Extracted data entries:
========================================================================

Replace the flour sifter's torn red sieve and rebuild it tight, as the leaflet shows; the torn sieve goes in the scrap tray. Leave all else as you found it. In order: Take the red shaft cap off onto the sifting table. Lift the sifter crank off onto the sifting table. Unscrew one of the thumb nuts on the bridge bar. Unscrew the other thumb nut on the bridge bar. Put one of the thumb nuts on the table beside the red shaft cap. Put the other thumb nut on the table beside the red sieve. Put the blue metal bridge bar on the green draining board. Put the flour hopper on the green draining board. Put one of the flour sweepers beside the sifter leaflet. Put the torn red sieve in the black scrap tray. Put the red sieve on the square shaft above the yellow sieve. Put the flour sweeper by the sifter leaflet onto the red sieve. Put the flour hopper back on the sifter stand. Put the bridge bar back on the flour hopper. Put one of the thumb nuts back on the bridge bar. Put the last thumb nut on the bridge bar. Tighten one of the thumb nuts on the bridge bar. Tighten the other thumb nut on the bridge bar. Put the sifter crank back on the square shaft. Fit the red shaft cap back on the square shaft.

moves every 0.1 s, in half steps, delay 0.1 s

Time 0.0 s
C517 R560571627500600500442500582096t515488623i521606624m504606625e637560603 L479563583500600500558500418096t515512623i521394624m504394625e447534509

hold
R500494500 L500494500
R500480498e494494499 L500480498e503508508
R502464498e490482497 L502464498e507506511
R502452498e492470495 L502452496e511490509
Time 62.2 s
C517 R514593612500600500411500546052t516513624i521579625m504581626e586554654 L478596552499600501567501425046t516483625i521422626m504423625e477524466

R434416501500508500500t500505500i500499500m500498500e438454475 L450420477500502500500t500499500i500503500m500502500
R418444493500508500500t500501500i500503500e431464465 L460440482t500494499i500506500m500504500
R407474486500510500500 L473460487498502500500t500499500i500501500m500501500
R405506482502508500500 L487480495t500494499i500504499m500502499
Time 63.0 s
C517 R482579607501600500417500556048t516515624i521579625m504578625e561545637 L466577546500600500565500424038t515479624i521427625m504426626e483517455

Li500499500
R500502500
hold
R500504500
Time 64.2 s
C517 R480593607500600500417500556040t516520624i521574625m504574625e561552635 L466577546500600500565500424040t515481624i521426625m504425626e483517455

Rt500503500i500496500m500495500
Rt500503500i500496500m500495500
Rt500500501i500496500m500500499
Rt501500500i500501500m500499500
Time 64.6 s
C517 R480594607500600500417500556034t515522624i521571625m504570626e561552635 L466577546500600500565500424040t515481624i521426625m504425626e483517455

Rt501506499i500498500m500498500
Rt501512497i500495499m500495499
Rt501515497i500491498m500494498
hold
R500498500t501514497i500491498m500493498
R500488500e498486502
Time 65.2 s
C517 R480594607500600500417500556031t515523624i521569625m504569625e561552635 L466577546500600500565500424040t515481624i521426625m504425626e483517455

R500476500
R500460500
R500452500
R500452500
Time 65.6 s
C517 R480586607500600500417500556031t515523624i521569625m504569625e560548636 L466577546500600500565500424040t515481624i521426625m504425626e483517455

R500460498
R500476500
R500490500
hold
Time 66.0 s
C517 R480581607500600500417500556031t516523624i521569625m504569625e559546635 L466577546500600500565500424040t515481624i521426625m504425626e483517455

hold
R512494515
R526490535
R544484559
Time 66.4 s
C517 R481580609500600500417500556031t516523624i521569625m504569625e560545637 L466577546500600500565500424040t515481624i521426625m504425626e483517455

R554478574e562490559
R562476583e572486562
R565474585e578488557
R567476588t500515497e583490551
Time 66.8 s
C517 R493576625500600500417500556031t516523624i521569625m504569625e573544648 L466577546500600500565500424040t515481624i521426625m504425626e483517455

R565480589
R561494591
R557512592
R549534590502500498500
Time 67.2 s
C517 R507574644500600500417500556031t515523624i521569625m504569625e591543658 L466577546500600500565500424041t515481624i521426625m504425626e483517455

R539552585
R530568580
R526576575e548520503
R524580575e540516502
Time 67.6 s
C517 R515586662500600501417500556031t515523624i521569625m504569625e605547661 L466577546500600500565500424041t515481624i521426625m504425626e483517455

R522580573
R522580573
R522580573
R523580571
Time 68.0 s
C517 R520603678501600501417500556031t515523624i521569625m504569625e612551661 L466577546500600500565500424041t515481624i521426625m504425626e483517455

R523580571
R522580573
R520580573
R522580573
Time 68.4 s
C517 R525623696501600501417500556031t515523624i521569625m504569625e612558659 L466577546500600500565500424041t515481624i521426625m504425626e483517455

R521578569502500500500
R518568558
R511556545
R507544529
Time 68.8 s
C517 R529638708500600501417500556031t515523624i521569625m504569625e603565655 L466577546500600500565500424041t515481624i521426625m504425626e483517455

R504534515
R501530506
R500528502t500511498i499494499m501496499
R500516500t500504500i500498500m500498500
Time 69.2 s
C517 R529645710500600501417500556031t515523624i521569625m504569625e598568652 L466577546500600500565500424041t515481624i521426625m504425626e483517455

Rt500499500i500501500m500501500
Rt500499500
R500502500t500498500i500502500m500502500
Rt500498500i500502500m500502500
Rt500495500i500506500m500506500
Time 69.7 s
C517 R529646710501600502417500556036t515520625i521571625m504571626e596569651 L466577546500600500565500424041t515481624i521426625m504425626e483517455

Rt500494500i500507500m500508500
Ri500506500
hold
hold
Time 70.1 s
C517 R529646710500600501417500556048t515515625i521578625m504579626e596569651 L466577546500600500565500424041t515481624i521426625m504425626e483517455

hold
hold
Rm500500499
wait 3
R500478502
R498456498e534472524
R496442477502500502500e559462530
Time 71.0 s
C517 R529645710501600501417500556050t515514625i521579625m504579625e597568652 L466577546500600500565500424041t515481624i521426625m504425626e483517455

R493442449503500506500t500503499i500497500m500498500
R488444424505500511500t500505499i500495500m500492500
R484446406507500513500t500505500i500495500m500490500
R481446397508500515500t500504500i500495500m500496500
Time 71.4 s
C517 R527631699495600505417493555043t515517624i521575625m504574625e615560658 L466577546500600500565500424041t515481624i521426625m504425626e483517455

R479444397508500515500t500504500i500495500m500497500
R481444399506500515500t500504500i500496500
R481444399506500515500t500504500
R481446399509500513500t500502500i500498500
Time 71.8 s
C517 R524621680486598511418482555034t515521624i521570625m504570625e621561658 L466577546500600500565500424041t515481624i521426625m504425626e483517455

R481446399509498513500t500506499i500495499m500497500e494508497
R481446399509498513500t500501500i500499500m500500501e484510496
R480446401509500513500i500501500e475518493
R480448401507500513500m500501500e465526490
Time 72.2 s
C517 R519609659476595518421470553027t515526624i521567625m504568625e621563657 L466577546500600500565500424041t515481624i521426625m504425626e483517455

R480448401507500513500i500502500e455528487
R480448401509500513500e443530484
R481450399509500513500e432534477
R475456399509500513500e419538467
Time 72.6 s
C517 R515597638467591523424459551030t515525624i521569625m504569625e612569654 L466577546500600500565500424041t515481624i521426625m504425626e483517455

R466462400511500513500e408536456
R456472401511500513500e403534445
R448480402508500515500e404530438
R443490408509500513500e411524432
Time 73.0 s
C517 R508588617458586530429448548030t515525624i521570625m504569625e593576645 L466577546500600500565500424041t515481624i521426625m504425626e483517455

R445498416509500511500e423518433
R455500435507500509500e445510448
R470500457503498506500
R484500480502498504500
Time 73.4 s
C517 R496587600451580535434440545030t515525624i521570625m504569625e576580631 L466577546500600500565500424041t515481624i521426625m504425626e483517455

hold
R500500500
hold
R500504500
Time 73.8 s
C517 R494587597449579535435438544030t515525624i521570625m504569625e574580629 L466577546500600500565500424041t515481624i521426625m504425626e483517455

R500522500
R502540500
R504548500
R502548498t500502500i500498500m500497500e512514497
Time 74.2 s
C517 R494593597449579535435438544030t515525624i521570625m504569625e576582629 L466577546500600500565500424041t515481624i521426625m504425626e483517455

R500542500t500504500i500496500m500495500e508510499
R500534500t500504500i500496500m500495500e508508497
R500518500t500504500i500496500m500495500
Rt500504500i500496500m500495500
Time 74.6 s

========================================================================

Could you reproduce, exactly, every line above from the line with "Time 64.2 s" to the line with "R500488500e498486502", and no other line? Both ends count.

Time 64.2 s
C517 R480593607500600500417500556040t516520624i521574625m504574625e561552635 L466577546500600500565500424040t515481624i521426625m504425626e483517455

Rt500503500i500496500m500495500
Rt500503500i500496500m500495500
Rt500500501i500496500m500500499
Rt501500500i500501500m500499500
Time 64.6 s
C517 R480594607500600500417500556034t515522624i521571625m504570626e561552635 L466577546500600500565500424040t515481624i521426625m504425626e483517455

Rt501506499i500498500m500498500
Rt501512497i500495499m500495499
Rt501515497i500491498m500494498
hold
R500498500t501514497i500491498m500493498
R500488500e498486502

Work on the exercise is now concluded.